Air Mail will steer clear of Washington politics. The newsletter, Mr. Carter said, is “designed to live in a Trump-free world” (he has been an antagonist of the president since the 1980s, when Spy magazine, which Mr. Carter co-founded, branded Mr. Trump a “short-fingered vulgarian”).
In his office at Vanity Fair, Mr. Carter lined one wall with framed copies of the 49 tweets that Mr. Trump had directed at him. (“I always used to say, ‘This is the only wall he’s built,’” Mr. Carter said.)
With yellow-vest protests roiling France, Italian populists threatening an “Italexit” from the European Union, and a Chinese economic slowdown threatening the world economy, he and Ms. Stanley, 63, believe that American readers that are more interested than ever in matters abroad. “Trump has gone so inward, so nationalistic, that readers are rebelling by going more global,” she said by telephone.
Brexit is an obvious example. “To most Americans, Brexit is both an important but confusing story, that unfolds in a different direction every single week,” Mr. Carter said. That is why the duo has commissioned Francis Wheen, from Private Eye, the satirical British news publication, to write a humorous column called This Week in Brexit.
But Air Mail does not seek to compete with, say, Foreign Affairs, the international-relations journal published by the Council on Foreign Relations. “This is not homework,” Ms. Stanley said.
Rather, it should feel like “a calm read for a weekend, where you may stay in bed for two hours,” reading about food, film and football, which is “bigger than Norad and NATO and the United Nations,” Mr. Carter said.
One might fairly expect any publication of his to contain at least a smattering of aristocrats-behaving-badly stories, like the ones Mr. Carter used to find in foreign newspapers to pursue for Vanity Fair. But “there’s not much in the way of high-end scandal in America right now,” he said. “We’re going through a drought of rich people knifing each other, or shooting each other, or cheating each other.”
What about the British royal family? “Unless Meghan Markle starts strangling Prince Philip or something,” he said, “I have no interest in them.”
And while Air Mail will sample articles culled from European and Asian publications, it will not be a globetrotter’s Axios, boiling down the latest headlines into easy-to-digest morsels.
“These are fully formed narratives,” Mr. Carter said. “Vanity Fair was in the excellence business, and I want to stay in the excellence business. We’re not after clickbait.”
Media models have undergone scrutiny lately after layoffs at Buzzfeed and HuffPost.

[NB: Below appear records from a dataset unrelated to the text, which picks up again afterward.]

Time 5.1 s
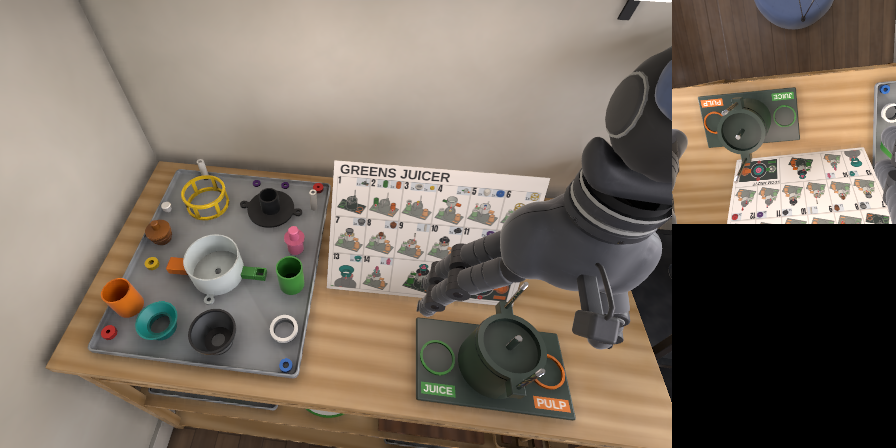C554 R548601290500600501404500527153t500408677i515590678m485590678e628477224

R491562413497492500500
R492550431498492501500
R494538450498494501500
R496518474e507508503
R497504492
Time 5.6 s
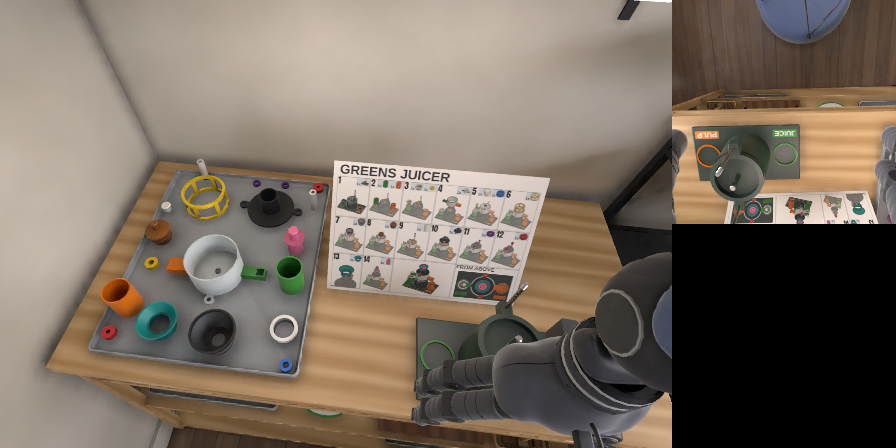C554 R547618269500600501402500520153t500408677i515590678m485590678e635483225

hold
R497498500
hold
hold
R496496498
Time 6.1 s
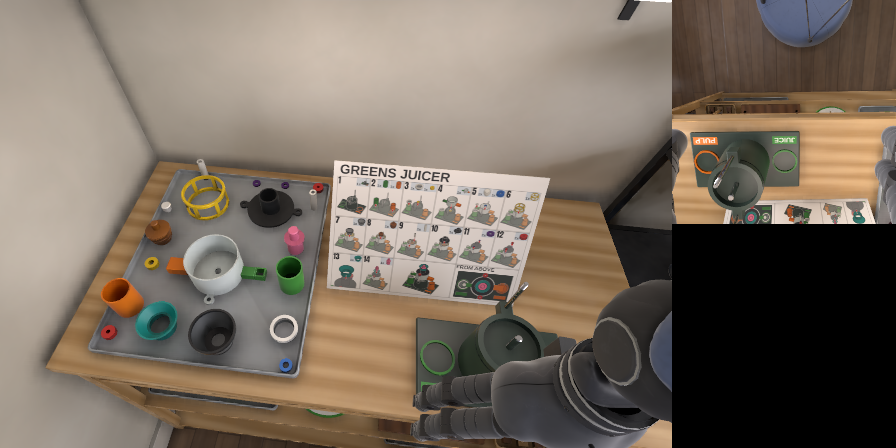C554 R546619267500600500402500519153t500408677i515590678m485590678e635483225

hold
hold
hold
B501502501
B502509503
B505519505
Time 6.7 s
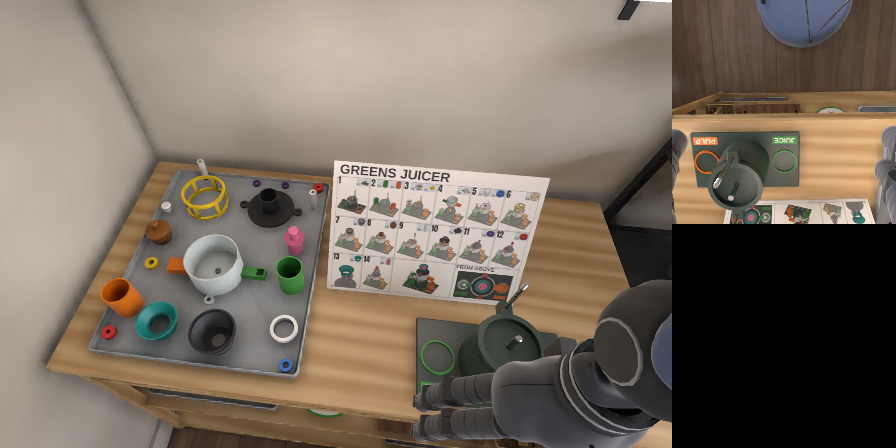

The subscription rate is still under discussion, but will be reasonable, and will, in theory, help Air Mail avoid the revenue shortfalls of media companies that depend solely upon advertising. “You know, if Howard Schultz gave away coffee for free, Starbucks would be the most popular food organization on Earth — for about two weeks,” Mr. Carter said.
Air Mail has also secured backing from James Coulter, a billionaire investor whose private equity firm, TPG, has a stake in Creative Artists Agency and Vice, and whom Mr. Carter knows socially. Each issue is intended to have a single sponsor, ideally a luxury advertiser drawn to an upscale readership.
And if none of those elites end up subscribing to Air Mail, he does not seem like he will be crushed. He recently spent a year in Provence (where he considered buying an English-language bookshop and settling full-time with his wife Anna), completed one chapter of a still-untitled memoir, and is resolute about being done with office towers.
“I never want to have a swipe card again,” he said.